A novelist is, like all mortals, more fully at home on the surface of the present than in the ooze of the past.
—Vladimir Nabokov (1899–1977) Russian-born American Novelist
People think that I can teach them style. What stuff it all is. Have something to say and say it as clearly as you can. That is the only secret of style.
—Matthew Arnold (1822–88) English Poet, Critic
Nowadays three witty turns of phrase and a lie make a writer.
—Georg Christoph Lichtenberg (1742–99) German Philosopher, Physicist
Writing crystallizes thought and thought produces action.
—Paul J. Meyer
A writer needs loneliness, and he gets his share of it. He needs love, and he gets shared and also unshared love. He needs friendship. In fact, he needs the universe. To be a writer is, in a sense, to be a day-dreamer – to be living a kind of double life.
—Jorge Luis Borges (1899–1986) Argentine Writer, Essayist, Poet
All writers are vain, selfish and lazy, and at the very bottom of their motives lies a mystery. Writing a book is a long, exhausting struggle, like a long bout of some painful illness. One would never undertake such a thing if one were not driven by some demon whom one can neither resist nor understand.

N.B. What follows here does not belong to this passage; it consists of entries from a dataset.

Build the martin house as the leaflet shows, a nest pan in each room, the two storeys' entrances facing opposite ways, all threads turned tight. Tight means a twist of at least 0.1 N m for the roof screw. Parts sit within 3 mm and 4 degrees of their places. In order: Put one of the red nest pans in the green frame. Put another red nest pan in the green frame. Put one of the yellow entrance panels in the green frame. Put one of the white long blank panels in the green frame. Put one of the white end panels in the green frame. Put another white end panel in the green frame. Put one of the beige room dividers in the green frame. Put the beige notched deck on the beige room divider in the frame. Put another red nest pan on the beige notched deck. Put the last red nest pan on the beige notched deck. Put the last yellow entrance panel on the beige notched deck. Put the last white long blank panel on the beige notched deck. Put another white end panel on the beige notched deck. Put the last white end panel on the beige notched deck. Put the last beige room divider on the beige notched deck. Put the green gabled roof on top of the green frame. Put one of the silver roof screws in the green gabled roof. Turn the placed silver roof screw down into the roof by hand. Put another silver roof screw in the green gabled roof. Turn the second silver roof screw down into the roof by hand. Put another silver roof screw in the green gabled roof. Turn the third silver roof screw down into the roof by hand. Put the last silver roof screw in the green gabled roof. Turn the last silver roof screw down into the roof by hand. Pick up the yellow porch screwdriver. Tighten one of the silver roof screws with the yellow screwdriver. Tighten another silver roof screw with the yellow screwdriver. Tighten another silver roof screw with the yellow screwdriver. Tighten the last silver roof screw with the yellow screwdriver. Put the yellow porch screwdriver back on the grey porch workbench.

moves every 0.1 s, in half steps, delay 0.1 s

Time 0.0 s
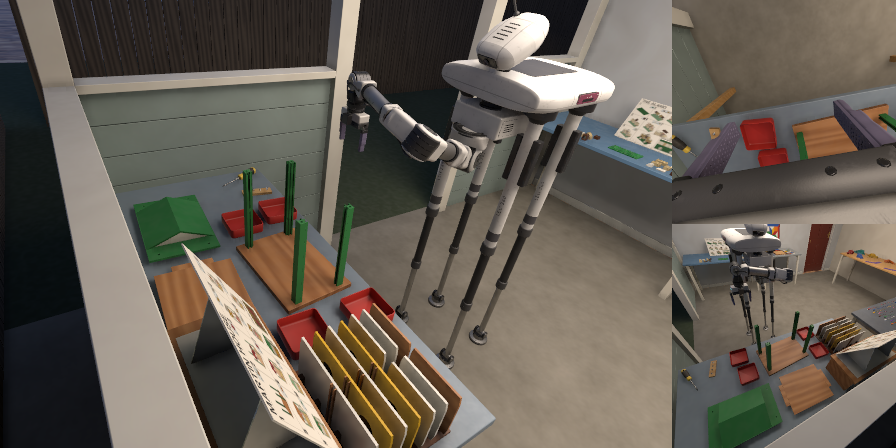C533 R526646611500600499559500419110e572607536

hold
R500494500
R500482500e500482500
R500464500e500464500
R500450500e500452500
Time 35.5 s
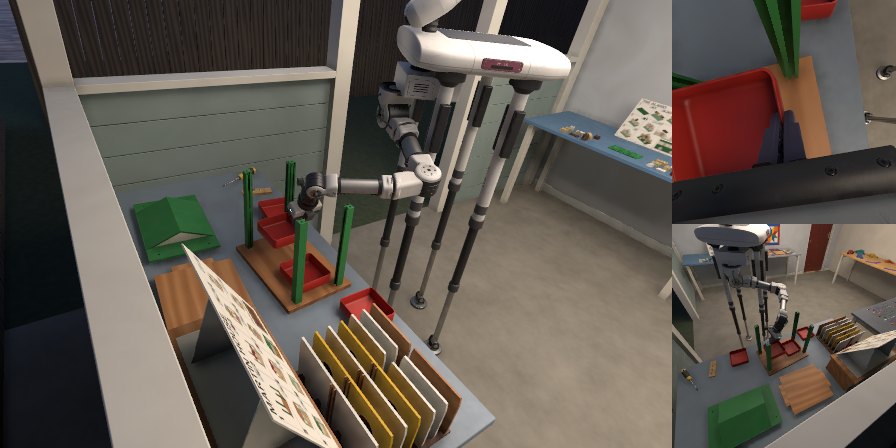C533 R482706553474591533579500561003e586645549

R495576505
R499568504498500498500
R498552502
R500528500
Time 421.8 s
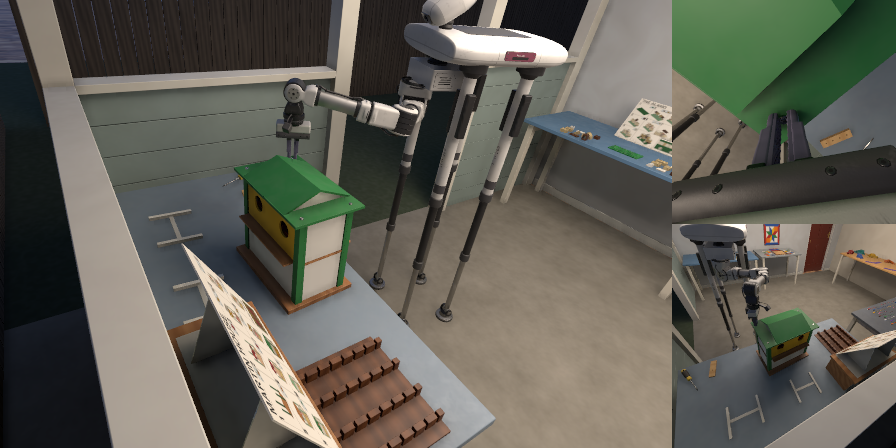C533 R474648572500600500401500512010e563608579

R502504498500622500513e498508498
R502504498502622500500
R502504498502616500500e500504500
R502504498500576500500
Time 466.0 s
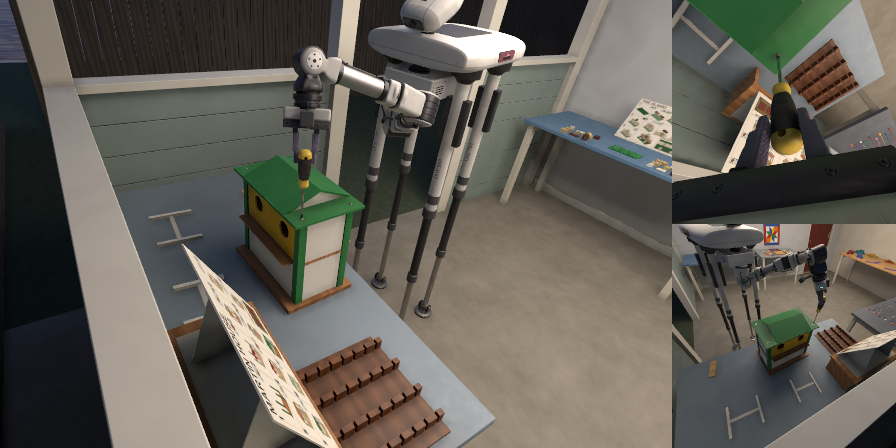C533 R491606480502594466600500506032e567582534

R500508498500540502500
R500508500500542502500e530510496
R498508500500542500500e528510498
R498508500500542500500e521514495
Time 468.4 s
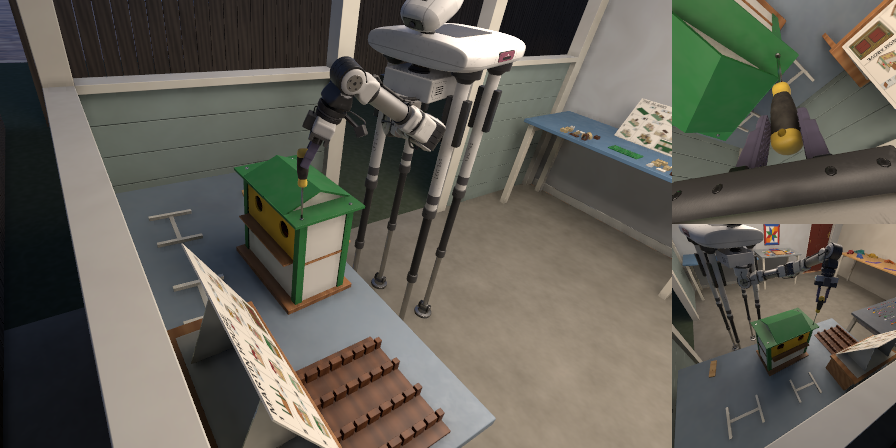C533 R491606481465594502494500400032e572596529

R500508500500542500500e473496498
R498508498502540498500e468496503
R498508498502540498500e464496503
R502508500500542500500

—George Orwell (1903–50) English Novelist, Journalist
Beneath the rule of men entirely great,
The pen is mightier than the sword.
—Edward Bulwer-Lytton, 1st Baron Lytton (1803–73) British Novelist, Poet, Politician
The purpose of a work of fiction is to appeal to the lingering after-effects in the reader’s mind as differing from, say, the purpose of oratory or philosophy which respectively leave people in a fighting or thoughtful mood.
—Unknown
Never write anything that does not give you great pleasure. Emotion is easily transferred from the writer to the reader.

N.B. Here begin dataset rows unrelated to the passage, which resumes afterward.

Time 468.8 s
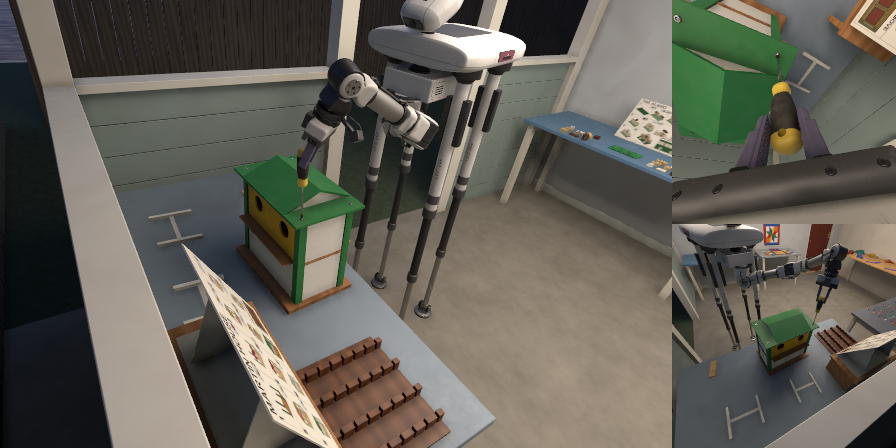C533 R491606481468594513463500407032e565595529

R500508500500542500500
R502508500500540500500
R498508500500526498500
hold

—Joseph Joubert (1754–1824) French Writer, Moralist
The only way out is the way through, just as you cannot escape from death except by dying. Being unable to write, you must examine in writing this being unable, which becomes for the present—henceforth?—the subject to which you are condemned.
—Howard Nemerov (1920–91) American Poet, Novelist, Playwright
Good novels are not written by orthodoxy-sniffers, nor by people who are conscience-stricken about their own orthodoxy. Good novels are written by people who are not frightened.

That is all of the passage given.